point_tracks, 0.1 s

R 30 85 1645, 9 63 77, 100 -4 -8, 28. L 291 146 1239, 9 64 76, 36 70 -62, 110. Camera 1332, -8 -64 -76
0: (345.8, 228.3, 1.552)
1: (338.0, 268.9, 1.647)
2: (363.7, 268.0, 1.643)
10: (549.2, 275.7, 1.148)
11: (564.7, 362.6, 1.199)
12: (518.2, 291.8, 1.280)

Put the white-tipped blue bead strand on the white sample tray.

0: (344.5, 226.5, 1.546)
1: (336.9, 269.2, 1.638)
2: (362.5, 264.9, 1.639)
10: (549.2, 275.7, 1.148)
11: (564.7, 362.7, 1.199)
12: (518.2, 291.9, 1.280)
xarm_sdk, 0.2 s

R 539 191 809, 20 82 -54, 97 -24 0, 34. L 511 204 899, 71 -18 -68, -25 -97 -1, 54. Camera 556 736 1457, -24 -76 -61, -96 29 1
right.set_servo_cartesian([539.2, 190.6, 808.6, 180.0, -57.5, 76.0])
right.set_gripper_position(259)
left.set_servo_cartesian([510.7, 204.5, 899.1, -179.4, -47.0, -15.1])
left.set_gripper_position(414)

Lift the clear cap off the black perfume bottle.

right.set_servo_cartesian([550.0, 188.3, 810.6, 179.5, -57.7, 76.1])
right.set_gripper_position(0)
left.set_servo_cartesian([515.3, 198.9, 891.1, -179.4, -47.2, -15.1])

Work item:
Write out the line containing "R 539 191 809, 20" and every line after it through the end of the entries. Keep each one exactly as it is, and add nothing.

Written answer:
R 539 191 809, 20 82 -54, 97 -24 0, 34. L 511 204 899, 71 -18 -68, -25 -97 -1, 54. Camera 556 736 1457, -24 -76 -61, -96 29 1
right.set_servo_cartesian([539.2, 190.6, 808.6, 180.0, -57.5, 76.0])
right.set_gripper_position(259)
left.set_servo_cartesian([510.7, 204.5, 899.1, -179.4, -47.0, -15.1])
left.set_gripper_position(414)

Lift the clear cap off the black perfume bottle.

right.set_servo_cartesian([550.0, 188.3, 810.6, 179.5, -57.7, 76.1])
right.set_gripper_position(0)
left.set_servo_cartesian([515.3, 198.9, 891.1, -179.4, -47.2, -15.1])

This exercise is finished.